少し濁したような発言に引っかかりつつ、自分の分の勘定を机に置き真記は席を立とうとする。


「じゃあ、私はそろそろ」

「駄目だよ! まだここにいて!」 


そう言って裕香は行かせないよう真記の腕を掴んだ。


「でも、彼氏を優先させた方が・・・。 私なんかより」

「何を言ってんの。 今は真記さんの方が大事に決まっているじゃん?」

「どうして・・・?」

「だって友達が苦しんでいるんだよ?」

「・・・友達?」

「そう、友達だよ? 彼氏には断っておくから」


そう言って裕香は再びスマートフォンを弄る。 引き留められたのを無理に離れることもできず、真記はもう一度席に座った。


「これでよし」


裕香はスマートフォンをしまい真記に問う。


「それで? 今日はこの後どうするの?」

「えっと・・・」

「真記さんって独り暮らし?」


自身の情報を言うことに抵抗はあったが、コクリと頷いていた。


「一人なら絶対に危険だよ! さっきの男がまた付いてくるかもだし」


その可能性は当然考えられる。 今もカフェの外では晃良が待っているのではないかと思ってしまう。 念のため窓から外を確認してみているが、その姿は確認できない。

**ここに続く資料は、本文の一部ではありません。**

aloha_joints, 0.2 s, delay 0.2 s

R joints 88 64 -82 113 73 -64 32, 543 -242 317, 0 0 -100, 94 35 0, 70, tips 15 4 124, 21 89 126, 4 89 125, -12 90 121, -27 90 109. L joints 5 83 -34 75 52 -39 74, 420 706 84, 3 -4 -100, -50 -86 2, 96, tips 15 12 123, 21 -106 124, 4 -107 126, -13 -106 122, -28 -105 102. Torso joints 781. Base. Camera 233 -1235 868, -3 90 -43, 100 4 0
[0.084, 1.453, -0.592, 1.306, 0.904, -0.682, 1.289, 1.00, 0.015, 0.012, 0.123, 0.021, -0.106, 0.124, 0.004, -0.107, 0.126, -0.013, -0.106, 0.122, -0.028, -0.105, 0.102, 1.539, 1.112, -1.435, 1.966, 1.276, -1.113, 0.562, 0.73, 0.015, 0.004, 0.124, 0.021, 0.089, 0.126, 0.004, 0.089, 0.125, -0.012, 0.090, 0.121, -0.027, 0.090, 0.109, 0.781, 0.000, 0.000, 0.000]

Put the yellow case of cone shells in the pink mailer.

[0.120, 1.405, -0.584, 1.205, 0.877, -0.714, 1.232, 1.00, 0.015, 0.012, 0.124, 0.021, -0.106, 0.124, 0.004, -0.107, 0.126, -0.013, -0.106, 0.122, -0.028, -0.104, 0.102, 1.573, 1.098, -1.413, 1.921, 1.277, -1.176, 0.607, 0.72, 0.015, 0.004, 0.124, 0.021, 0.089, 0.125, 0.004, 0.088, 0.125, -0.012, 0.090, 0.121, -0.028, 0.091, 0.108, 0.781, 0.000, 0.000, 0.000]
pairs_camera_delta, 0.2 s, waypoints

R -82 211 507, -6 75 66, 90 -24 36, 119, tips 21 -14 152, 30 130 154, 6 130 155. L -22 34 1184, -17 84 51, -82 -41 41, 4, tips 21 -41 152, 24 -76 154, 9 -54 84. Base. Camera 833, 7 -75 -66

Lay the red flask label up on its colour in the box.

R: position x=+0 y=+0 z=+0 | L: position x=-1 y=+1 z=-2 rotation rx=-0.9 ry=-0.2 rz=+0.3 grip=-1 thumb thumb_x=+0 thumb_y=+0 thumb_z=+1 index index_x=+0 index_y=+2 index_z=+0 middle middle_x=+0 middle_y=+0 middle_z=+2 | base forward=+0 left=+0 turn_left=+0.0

だからどうしようかと迷っていたところだ。 その様子を悟ったのか裕香が誘ってきた。


「よかったら、私の家に来る?」

「え・・・」

「私も一人暮らしなんだけど、二人いた方が安心しない?」

「でも、流石にそれは・・・」

「一人で家にいるのも怖いでしょ?」


正直どこかへ泊まれる程お金の余裕はない。 悩んだ挙句裕香に甘えることにした。 今は晃良から離れられれば何でもいいと思ってしまったのだ。


「じゃあ決まり! 早速行こうか」 


カフェを出て裕香の家に向かおうとする。


―――怖いけど、大丈夫だよね・・・?

―――もし何かをされても裕香さんも女性だし抵抗はできるはず・・・。


幸いなのかカフェの外に晃良がいるようなことはなかった。 少しばかりホッとしたところで、裕香の後に付いていく。 だがどうも様子がおかしい気がした。


「・・・ここ?」


着いた場所はどう見ても家ではなく、町の中心で住宅地ではない。 もちろんそこに住処がないとは断言できないが、何となく一般住居があるようには思えなかった。


「・・・地下、だよね?」

「そうだよ?」

「ここが家?」

「まさか。 家に帰る前に少し寄りたいところがあってね」

「・・・」


危険を感じ一歩後退る。 それを裕香が笑顔で腕を掴んで止めた。


「さぁさぁ。 気にせず気にせず」


その瞬間、さぁっと血の気が引いた。 しかし真記に抵抗する術はなく、背中を押されるように半ば強制的に地下への階段を降りることになる。 本当はまだそこでなら抵抗できる可能性があったのだ。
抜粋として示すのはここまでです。